Penny Mordaunt, secretary of state for international development, met with senior Oxfam representatives and the Charity Commission yesterday after the Times reported details of internal investigation from 2011 where senior Oxfam aid workers were sacked or resigned over paying for sex in Haiti.
Mordaunt said in a statement after the meeting that: “I have issued a letter to all UK charities working overseas – including Oxfam – to demand that they step up and do more, so that we have absolute assurance that the moral leadership, the systems, the culture and the transparency that are needed to fully protect vulnerable people are in place, all of the time, and wherever these charities work and with whichever partners they work with.”
She added that “any and all” safeguarding concerns should be reported to the relevant authorities and that the Department for International Development would continue to work closely with the Charity Commission. She said the two organisations will co-host a summit by the end of this month.
Any charities that do not meet the government's standards will lose any DfID funding.
“Whatever the complications and pressures organisations face, the people we are here to serve must be the number one priority.
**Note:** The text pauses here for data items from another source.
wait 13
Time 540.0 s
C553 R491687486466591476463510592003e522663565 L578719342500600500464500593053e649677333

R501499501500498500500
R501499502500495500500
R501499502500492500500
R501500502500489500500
I remain very clear: we will not work with any organisation that does not live up to the high standards on safeguarding and protection that we require,” Mordaunt said.
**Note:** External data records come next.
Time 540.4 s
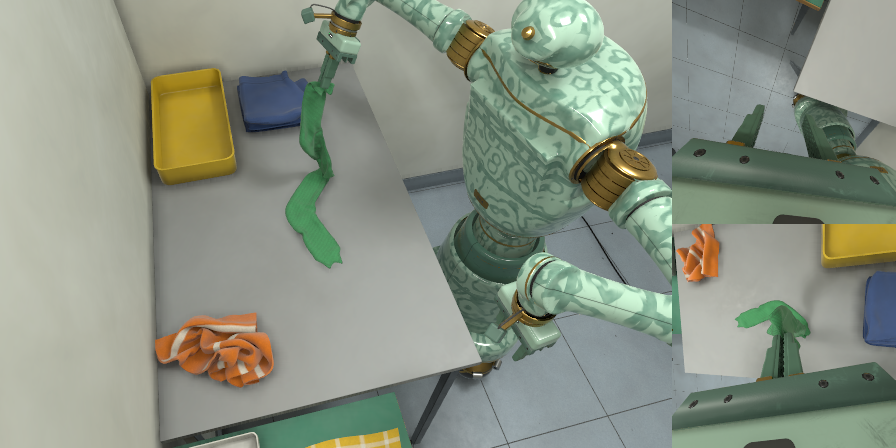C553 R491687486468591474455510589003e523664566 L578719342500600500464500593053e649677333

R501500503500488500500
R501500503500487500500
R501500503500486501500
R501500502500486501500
New unit to review whole aid sector
Mordaunt said she had created a new unit “to urgently review safeguarding across all parts of the aid sector to ensure everything is being done to protect people from harm, including sexual exploitation and abuse”.
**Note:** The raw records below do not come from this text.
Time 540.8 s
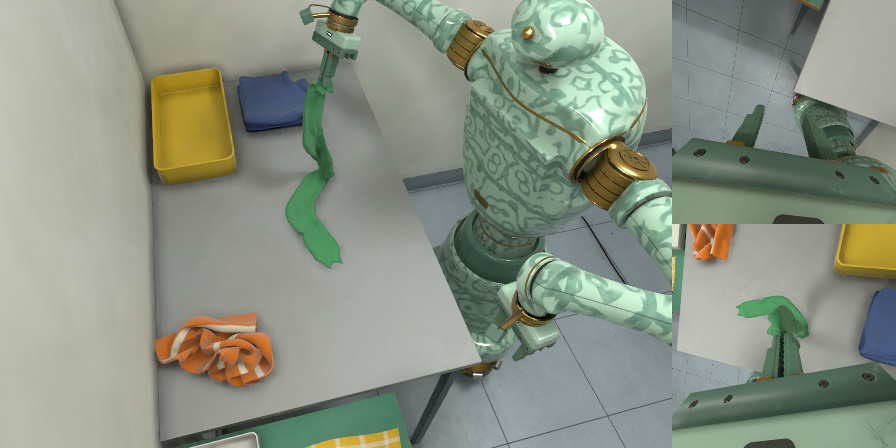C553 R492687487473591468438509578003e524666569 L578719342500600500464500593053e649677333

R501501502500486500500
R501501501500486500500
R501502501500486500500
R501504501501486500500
The unit will have an option to set up “a global register of development workers” and independent experts will be brought in to advise.
“This builds on the changes we have made to introduce tough sanctions for human rights abuses including sexual exploitation for all new contracts with suppliers and new training for DFID staff to identify and respond to any concerns. I have asked for a meeting with the NCA [National Crime Agency], the Foreign Office, the Ministry of Defence and others to discuss how to make further progress,” she said.
Mordaunt also committed to working internationally to tackle sexual exploitation.
She said: “I am going to step up our work to tackle sexual exploitation and abuse across the UN and other international organisations. Already, the UK is working with the UN Secretary-General Guterres to stop abuses under the UN flag, and we have introduced specific clauses in our funding agreements with a number of UN agencies to take every action possible to prevent all forms of sexual exploitation and abuse and take robust and prompt action in response to any allegations."
Safeguarding sumit
Mordaunt announced that a summit, co-hosted with the Charity Commission, will take place this February.
She said: “The Charity Commission and DfID will co-host a safeguarding summit before the end of the month with the aid sector and alongside UK counterparts, where we will agree a set of actions to strengthen safeguarding processes and mechanisms, including around staffing and recruitment, paving the way for a series of events throughout the year.
“We will also work with the Commission to provide technical assistance and support to other nations that wish to improve the standard and regulations of safeguarding.”
Mordaunt also said she would encourage other countries to take similar steps when she gives a speech in Stockholm later this week.
Oxfam ‘must deliver progress’
Mordaunt met with Mark Goldring, the chief executive of Oxfam, and Caroline Thomson, its chair. Neither were at the charity in 2011.
“Oxfam made a full and unqualified apology – to me, and to the people of Britain and Haiti - for the appalling behaviour of some of their staff in Haiti in 2011, and for the wider failings of their organisation’s response to it,” Mordaunt said.
She added that she had been assured that the charity is “cooperating fully with the authorities in Haiti and will do so in any other country where abuse has been exposed”.
Yesterday the deputy chief executive Penny Lawrence, who was the international programme director in 2011, resigned, saying she took responsibility.
The perpetrators in Haiti were not British nationals, and Mordaunt has now directed Oxfam to “immediately provide full details of those involved to the governments of their home countries, so that appropriate legal processes can be taken forward”.
Oxfam must also “confirm to DfID by the end of the week precisely how they will handle any forthcoming allegations around safeguarding - historic or live - in a way in which the public can have confidence. We expect this process to include an independent and external element of scrutiny”.
Mordaunt said Oxfam must “demonstrate the moral leadership necessary to address this scandal, rebuild the trust of the British public, their staff and the people they aim to help, and deliver progress on these assurances” and that she would judge the charity on “actions going forward”.